The question we cared about was practical: can representation learning (autoencoders) give us a forecasting edge, or do strong tabular/time-series baselines still dominate?

Data

We worked with 5+ million rows across 91 stores over 2 years, with two targets:

  1. Ordinary clothes to ship to each store
  2. New clothes to ship to each store

Because the dataset is large, we ran experiments on a subset of stores to keep training cycles reasonable.

One important constraint: many features came with limited business context, so we treated them as numerical signals and focused on robust modeling and evaluation rather than domain-specific feature interpretation.

Models evaluated

We tested two families of approaches.

Autoencoder variants

  • Hybrid autoencoders
  • Variational autoencoders (VAE)
  • Autoencoder embeddings + LightGBM

Baselines

  • LightGBM
  • SKForecast
  • LSTM

Experimental setup

We implemented a sliding-window strategy to respect temporal ordering (train on the past, validate on the future). This was essential to avoid optimistic results from leakage.

Findings

The headline outcome was clear: the strongest baseline was also the overall best performer.

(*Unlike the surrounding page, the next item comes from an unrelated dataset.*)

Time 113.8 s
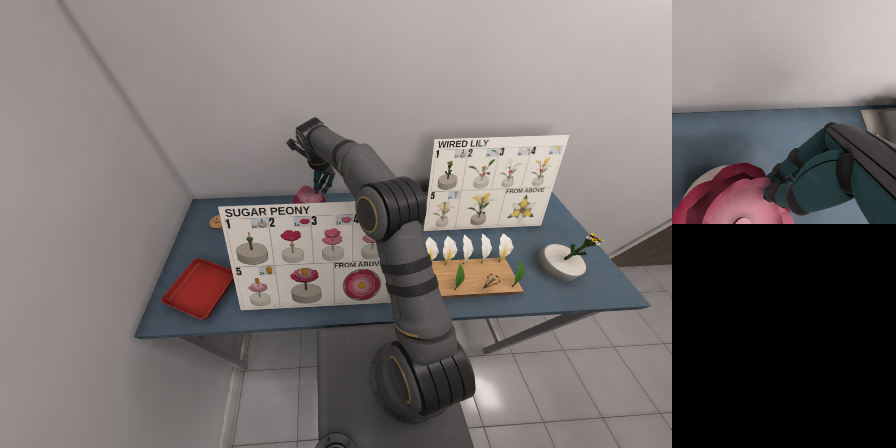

Model typeRelative performanceNotes
LightGBMBestStrong accuracy with efficient training
LSTMGoodSecond best overall
AE + LightGBMDecentBetter than pure AE variants
Hybrid autoencoderOkayOften regressed toward the mean
VAEMediocreStruggled to capture patterns reliably

In many runs, the autoencoder-only approaches produced forecasts close to the target mean. That behavior is a common failure mode when the latent representation does not capture enough predictive structure (or when the training objective emphasizes reconstruction more than forecast utility).

Takeaways

  • For this dataset, a well-tuned LightGBM baseline was very hard to beat.
  • Autoencoders were interesting as feature extractors, but end-to-end AE forecasting needs more careful objective design to avoid mean-prediction collapse.
  • Compute budget matters: iteration speed strongly influenced how quickly we could improve models and debug failure modes.